A. Fault tolerance is a property of microservices that allows a system to run correctly even after some components within the application fail. 

Q. What is Hystrix in microservices?

A. Microservices contain a ” Hystrix ” library that navigates and controls the interaction between multiple and independent services to provide latency and fault tolerance.  

Q. What are the main features of microservices?

A. Microservices have the following features:

  • Multiple & independent deployment of components. 
  • Data management in a decentralised way.
  • Technical independence for each service.
  • Easy distribution of services.
  • Quick and easy scaling of components.  

Q. What is coupling?

A. Coupling is defined as the strength of dependencies between components within a microservices architecture. There are two types of coupling.

Tight coupling means components are highly dependent on each other while 

Loose coupling indicates that components are less dependent on each other. 

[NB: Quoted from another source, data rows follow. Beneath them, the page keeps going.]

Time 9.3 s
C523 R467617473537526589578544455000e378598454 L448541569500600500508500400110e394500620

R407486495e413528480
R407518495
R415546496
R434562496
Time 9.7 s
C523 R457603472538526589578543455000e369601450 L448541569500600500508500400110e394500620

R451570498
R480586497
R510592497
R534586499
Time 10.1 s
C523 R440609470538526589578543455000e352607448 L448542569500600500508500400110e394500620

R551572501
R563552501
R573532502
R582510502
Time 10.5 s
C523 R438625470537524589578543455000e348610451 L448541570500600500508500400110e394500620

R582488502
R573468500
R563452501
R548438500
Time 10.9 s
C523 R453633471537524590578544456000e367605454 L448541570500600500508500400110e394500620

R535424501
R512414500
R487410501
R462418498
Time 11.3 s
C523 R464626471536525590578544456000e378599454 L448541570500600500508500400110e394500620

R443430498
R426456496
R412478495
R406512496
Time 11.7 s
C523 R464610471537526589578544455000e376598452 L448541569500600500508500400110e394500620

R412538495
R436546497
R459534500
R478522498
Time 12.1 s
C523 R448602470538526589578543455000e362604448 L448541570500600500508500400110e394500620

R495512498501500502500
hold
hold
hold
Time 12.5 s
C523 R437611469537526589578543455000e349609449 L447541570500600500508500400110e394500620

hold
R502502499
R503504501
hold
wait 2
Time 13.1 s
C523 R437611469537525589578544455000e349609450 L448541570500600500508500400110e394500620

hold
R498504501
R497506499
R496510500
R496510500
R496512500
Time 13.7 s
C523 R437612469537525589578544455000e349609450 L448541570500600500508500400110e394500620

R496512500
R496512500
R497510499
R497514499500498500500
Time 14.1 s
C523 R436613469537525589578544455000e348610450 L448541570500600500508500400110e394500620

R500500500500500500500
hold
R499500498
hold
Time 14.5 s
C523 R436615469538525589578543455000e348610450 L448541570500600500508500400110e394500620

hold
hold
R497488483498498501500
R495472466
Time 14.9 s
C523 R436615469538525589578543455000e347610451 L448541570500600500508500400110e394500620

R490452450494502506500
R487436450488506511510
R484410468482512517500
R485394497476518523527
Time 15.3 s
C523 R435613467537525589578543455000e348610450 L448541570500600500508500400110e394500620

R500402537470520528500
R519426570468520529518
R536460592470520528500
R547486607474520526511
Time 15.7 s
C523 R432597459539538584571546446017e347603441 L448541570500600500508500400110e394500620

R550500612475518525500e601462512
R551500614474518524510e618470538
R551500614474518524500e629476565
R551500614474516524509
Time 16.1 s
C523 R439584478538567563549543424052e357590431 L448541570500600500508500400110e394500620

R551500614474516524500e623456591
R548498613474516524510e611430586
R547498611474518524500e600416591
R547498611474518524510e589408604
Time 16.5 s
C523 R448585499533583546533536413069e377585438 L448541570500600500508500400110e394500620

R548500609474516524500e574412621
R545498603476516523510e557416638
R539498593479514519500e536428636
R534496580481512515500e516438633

Q. How are Monolithic, SOA, and Microservice architectures different from each other?

A. The difference between Monolithic, SOA, and Microservices Architecture is

Monolithic Architecture: An architecture where all software components are tightly packed and are dependent on each other.

Service-oriented Architecture (SOA): The architecture contains a collection of services communicating with each other. Communication involves the data transmission or mutual coordination between services on the same activity.

Microservice Architecture: This architecture style contains a collection of small services which are loosely coupled and have separate codebases.